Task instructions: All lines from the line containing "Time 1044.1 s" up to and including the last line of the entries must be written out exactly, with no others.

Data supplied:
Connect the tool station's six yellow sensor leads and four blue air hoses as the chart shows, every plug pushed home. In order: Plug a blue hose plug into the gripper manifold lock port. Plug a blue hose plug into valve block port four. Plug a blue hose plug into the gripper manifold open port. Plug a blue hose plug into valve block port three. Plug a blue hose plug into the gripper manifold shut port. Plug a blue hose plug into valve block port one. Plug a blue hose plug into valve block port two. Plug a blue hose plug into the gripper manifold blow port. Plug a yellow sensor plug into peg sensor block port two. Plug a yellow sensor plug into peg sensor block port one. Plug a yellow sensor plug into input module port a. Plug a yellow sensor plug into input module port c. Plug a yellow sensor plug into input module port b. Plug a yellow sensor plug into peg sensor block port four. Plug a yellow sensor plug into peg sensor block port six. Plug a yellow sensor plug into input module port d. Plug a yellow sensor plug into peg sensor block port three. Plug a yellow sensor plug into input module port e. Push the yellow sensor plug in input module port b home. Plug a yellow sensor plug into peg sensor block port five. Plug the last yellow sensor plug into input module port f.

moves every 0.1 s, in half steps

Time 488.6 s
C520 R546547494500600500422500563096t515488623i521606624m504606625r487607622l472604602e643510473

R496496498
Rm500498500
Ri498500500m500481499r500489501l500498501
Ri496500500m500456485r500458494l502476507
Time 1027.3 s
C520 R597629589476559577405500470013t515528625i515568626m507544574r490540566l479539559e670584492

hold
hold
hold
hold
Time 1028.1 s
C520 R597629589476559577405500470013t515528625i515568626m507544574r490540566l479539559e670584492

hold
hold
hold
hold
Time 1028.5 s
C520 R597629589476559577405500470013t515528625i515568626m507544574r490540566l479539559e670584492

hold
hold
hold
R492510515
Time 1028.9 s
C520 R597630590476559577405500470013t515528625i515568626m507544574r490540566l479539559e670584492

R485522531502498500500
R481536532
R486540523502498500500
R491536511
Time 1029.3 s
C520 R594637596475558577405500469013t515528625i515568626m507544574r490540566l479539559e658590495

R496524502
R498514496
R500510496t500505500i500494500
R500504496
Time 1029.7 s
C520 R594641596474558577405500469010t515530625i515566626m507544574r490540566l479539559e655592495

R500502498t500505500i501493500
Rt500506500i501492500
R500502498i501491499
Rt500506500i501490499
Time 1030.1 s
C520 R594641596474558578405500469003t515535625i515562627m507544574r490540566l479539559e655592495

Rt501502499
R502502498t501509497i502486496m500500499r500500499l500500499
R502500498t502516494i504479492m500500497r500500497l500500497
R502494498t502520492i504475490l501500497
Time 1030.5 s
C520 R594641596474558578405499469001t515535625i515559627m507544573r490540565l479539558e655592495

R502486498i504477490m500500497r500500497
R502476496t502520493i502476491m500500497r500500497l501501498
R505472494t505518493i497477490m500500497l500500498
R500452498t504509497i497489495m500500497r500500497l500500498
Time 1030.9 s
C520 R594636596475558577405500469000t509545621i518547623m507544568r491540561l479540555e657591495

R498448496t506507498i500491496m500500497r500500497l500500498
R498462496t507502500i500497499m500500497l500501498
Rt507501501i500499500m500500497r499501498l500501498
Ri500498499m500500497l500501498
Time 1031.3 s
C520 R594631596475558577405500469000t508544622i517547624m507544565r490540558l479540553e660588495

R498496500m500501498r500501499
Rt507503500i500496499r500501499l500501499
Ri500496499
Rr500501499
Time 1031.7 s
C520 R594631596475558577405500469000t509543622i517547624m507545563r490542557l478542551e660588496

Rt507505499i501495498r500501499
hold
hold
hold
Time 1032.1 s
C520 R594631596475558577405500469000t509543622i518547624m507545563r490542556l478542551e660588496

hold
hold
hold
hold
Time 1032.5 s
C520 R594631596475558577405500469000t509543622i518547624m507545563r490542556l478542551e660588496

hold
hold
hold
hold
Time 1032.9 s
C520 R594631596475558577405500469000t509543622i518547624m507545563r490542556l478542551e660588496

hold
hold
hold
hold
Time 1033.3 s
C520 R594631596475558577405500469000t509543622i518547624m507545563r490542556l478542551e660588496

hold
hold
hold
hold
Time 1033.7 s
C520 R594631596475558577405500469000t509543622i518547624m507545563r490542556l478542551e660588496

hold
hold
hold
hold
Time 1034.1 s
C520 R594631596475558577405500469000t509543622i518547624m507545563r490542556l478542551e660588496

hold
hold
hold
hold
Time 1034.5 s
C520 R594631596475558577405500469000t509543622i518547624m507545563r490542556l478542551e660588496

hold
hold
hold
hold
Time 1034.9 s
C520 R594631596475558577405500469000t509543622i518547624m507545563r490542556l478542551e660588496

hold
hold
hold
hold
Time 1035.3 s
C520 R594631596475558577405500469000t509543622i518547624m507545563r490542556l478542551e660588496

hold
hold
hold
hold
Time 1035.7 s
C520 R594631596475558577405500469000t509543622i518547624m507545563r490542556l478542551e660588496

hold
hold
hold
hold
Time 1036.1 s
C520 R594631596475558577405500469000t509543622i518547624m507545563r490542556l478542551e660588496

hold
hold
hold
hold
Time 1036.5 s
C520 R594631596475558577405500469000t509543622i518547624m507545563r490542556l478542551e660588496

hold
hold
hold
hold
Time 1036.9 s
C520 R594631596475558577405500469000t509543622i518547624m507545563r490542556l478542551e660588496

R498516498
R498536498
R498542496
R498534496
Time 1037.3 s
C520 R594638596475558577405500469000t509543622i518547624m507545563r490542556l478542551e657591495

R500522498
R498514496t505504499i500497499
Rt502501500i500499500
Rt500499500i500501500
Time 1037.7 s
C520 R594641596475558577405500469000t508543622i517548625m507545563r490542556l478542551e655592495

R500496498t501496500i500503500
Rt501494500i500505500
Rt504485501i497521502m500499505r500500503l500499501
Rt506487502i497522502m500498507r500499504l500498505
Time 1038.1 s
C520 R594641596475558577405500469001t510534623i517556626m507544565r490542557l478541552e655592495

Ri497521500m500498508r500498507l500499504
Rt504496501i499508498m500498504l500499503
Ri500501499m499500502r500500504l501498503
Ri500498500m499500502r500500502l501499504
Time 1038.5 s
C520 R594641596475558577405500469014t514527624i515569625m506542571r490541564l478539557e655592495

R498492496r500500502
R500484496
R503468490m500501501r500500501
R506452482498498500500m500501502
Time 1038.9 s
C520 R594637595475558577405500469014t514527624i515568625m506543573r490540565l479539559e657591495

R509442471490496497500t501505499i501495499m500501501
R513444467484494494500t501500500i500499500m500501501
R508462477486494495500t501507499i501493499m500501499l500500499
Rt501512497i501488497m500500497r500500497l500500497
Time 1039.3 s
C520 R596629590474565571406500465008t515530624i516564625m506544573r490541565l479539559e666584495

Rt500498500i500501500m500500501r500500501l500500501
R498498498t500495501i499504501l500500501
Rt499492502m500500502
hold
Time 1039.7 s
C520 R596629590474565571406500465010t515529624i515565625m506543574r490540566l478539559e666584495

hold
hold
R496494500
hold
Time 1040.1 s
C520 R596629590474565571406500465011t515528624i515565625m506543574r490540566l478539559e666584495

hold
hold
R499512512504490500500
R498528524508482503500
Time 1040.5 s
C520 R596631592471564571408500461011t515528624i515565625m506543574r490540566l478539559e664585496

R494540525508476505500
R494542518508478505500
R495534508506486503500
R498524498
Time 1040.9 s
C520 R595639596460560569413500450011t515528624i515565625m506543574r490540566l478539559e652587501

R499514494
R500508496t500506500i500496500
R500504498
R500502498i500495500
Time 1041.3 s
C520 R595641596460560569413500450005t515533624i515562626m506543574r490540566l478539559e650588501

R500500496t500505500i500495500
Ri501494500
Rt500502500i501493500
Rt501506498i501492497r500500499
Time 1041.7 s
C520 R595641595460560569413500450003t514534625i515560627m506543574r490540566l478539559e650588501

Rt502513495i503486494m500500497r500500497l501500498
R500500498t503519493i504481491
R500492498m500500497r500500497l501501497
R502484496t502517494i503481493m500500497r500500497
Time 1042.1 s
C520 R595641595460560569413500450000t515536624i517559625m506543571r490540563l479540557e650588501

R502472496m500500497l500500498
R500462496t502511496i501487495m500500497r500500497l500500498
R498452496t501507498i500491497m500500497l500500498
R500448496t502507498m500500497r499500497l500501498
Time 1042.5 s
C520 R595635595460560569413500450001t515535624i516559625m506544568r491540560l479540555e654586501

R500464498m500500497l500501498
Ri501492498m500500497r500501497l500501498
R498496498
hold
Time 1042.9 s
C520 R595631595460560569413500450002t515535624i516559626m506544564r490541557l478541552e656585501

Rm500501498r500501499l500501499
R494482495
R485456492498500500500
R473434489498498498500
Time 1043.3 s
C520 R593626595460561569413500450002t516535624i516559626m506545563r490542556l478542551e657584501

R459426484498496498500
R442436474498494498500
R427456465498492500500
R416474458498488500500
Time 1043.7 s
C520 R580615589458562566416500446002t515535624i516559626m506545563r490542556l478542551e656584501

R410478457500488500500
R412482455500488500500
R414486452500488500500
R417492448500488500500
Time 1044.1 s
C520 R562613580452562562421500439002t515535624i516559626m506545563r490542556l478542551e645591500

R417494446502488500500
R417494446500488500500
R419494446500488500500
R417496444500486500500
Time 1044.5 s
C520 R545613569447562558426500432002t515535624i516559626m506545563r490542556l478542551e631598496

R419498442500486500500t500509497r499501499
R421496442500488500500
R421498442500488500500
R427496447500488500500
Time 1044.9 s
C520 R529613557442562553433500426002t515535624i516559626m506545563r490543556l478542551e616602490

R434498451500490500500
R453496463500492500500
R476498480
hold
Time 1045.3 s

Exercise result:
Time 1044.1 s
C520 R562613580452562562421500439002t515535624i516559626m506545563r490542556l478542551e645591500

R417494446502488500500
R417494446500488500500
R419494446500488500500
R417496444500486500500
Time 1044.5 s
C520 R545613569447562558426500432002t515535624i516559626m506545563r490542556l478542551e631598496

R419498442500486500500t500509497r499501499
R421496442500488500500
R421498442500488500500
R427496447500488500500
Time 1044.9 s
C520 R529613557442562553433500426002t515535624i516559626m506545563r490543556l478542551e616602490

R434498451500490500500
R453496463500492500500
R476498480
hold
Time 1045.3 s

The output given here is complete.